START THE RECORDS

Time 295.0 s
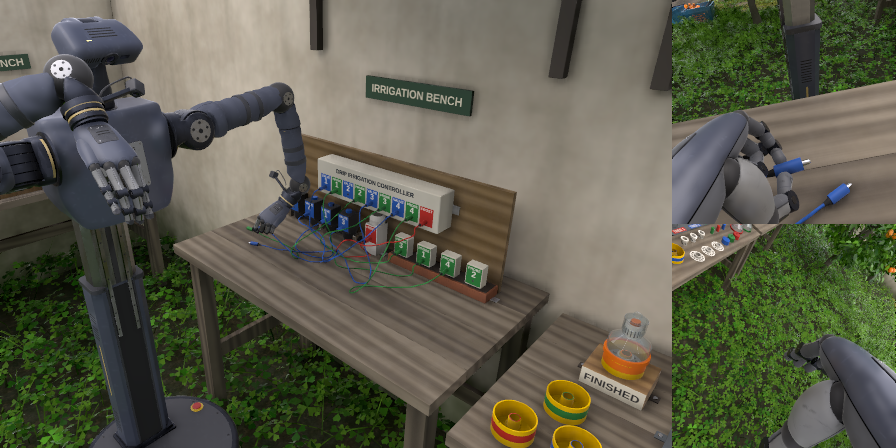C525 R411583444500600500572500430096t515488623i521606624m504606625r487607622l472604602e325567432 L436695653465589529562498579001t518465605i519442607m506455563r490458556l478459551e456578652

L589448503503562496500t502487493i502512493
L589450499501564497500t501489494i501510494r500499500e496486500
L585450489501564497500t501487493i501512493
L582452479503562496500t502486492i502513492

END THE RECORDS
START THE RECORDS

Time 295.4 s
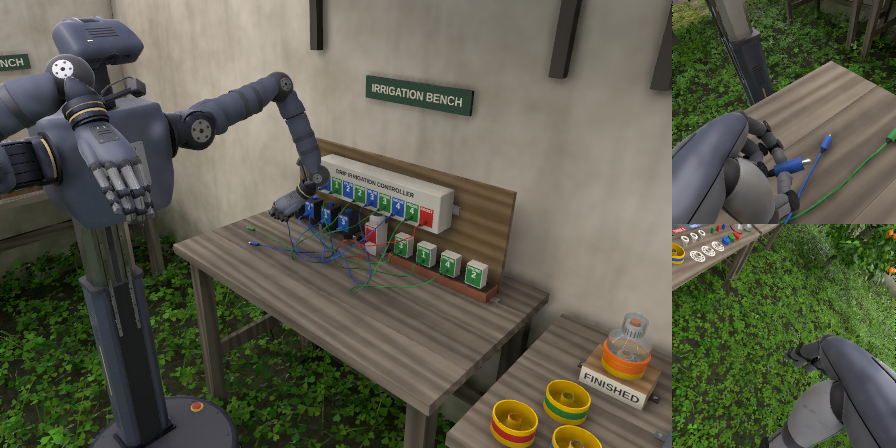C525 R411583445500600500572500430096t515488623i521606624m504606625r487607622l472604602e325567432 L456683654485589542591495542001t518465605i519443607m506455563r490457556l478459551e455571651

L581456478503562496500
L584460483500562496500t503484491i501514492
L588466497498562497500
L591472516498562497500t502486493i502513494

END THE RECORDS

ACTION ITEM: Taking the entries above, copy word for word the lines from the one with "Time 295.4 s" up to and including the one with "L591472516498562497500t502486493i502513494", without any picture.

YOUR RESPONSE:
Time 295.4 s
C525 R411583445500600500572500430096t515488623i521606624m504606625r487607622l472604602e325567432 L456683654485589542591495542001t518465605i519443607m506455563r490457556l478459551e455571651

L581456478503562496500
L584460483500562496500t503484491i501514492
L588466497498562497500
L591472516498562497500t502486493i502513494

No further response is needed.